CasaLingua
Multilingual AI assistant that simplifies housing applications. Capstone project for Columbia's Justice Through Code program.
What it is
A multilingual AI voice and text assistant for simplifying housing applications. Users submit input as audio, image, or text in any language; CasaLingua routes it to the appropriate processor, extracts the information needed to populate a housing form, and returns a simplified, readable output with an audit trail.
Capstone project for Columbia University’s Justice Through Code program. Python backend, modular pipeline, self-hosted.
Why housing
Housing applications are the canonical case for language accessibility as a safety-critical domain. A form filled out wrong, or skipped because the applicant can’t read it, can cost someone a roof. The failure mode isn’t “user has a bad experience” — it’s “user doesn’t get housed.” The posture required is closer to a clinical pipeline than a translation convenience tool.
Architecture
The system is organized around a pipeline of narrow, replaceable modules:
- Input funnel — detects file type (
.txt,.pdf, image, audio) and routes to OCR, ASR, or direct text handling. - Text pipeline — orchestrates named-entity recognition, translation, and governance checks over the routed input.

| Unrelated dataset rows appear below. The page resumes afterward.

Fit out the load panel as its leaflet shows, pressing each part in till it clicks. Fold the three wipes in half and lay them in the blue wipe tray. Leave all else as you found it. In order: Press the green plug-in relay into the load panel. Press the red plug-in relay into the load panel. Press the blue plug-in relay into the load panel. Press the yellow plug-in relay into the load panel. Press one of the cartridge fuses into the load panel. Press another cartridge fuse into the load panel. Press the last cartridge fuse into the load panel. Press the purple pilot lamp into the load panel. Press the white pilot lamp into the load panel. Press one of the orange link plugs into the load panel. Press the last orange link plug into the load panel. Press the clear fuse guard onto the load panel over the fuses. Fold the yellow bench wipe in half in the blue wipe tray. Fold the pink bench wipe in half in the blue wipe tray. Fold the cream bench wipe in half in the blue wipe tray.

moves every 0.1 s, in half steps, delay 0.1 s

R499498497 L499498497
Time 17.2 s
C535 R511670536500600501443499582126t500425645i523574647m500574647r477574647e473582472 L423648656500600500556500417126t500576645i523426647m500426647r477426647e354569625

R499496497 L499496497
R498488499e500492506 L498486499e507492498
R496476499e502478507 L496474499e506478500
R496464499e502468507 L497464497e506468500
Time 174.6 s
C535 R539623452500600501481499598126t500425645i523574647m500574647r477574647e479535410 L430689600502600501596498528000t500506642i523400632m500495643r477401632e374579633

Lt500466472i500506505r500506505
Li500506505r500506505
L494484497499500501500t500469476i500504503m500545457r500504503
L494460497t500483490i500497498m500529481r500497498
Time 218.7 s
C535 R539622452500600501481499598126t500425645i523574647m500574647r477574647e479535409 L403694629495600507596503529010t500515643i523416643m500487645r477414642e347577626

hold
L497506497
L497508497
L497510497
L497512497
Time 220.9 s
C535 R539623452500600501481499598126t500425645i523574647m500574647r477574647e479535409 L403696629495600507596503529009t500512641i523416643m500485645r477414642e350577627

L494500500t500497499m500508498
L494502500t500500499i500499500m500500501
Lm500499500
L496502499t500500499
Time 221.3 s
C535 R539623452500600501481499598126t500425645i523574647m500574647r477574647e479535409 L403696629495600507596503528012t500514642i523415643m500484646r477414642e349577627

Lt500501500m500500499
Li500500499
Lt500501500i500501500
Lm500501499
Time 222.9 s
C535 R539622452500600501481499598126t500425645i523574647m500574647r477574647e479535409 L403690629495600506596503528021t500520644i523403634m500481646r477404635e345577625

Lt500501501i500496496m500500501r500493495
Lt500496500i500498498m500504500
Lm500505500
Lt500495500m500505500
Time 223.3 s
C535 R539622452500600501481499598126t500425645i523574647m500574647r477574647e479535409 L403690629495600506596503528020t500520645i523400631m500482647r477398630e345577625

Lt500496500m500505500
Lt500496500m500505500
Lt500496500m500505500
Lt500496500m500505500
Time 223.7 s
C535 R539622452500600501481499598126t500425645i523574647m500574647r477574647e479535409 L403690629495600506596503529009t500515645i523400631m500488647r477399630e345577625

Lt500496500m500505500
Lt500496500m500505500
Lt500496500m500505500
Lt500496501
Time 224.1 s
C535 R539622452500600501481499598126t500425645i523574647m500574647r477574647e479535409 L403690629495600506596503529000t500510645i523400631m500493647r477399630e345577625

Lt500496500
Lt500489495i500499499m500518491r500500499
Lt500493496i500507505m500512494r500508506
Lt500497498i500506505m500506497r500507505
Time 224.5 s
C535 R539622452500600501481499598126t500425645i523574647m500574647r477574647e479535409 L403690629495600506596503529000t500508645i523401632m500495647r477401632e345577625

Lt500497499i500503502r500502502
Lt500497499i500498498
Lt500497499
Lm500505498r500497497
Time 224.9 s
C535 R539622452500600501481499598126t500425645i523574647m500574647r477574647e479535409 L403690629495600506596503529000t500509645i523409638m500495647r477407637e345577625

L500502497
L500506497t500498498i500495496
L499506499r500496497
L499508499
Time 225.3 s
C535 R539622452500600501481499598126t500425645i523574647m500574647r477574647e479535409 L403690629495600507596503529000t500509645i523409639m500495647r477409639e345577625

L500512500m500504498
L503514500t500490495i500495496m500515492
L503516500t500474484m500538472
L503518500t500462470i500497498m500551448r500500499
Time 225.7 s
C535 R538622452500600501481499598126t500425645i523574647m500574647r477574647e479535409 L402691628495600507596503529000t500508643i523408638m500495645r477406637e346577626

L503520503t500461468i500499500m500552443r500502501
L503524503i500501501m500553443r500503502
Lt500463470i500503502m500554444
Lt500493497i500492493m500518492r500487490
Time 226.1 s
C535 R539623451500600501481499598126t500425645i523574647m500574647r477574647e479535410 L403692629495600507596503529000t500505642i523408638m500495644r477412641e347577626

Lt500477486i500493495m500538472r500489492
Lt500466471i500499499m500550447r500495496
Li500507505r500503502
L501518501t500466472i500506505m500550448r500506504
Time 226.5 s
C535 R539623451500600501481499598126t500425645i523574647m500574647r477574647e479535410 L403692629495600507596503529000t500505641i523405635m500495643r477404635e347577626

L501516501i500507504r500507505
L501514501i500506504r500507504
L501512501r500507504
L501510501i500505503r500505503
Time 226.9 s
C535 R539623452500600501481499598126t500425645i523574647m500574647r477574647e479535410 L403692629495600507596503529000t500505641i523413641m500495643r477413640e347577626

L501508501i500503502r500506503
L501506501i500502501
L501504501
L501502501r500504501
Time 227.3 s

- Translation — translates to or from English, with simplification of legal and bureaucratic phrasing.
- NER — extracts identity and application fields (name, address, DOB, etc.) to auto-populate housing forms.
- Governance layer — applies ethical audits over every output: bias checks, fidelity checks, PII compliance. Returns a confidence score and alignment check on every response.
- Admin panel — operator surface for reviewing audits and output quality.
The governance layer is the part worth calling out. It is not a post-hoc content filter; it is a first-class pipeline stage whose output is stored alongside the user-facing response. Every translation and every field extraction carries an audit record. In a domain where a wrong answer costs someone housing, “the system said so” is not good enough — the system has to show its work.
The lesson
The architectural decision that mattered was making governance a pipeline stage, not a middleware layer. Middleware filters can be disabled or bypassed; pipeline stages produce artifacts that are part of the response record. If you can’t point to the audit trail, you can’t claim the output is safe — and in services adjacent to housing, legal, and healthcare, that’s the whole game.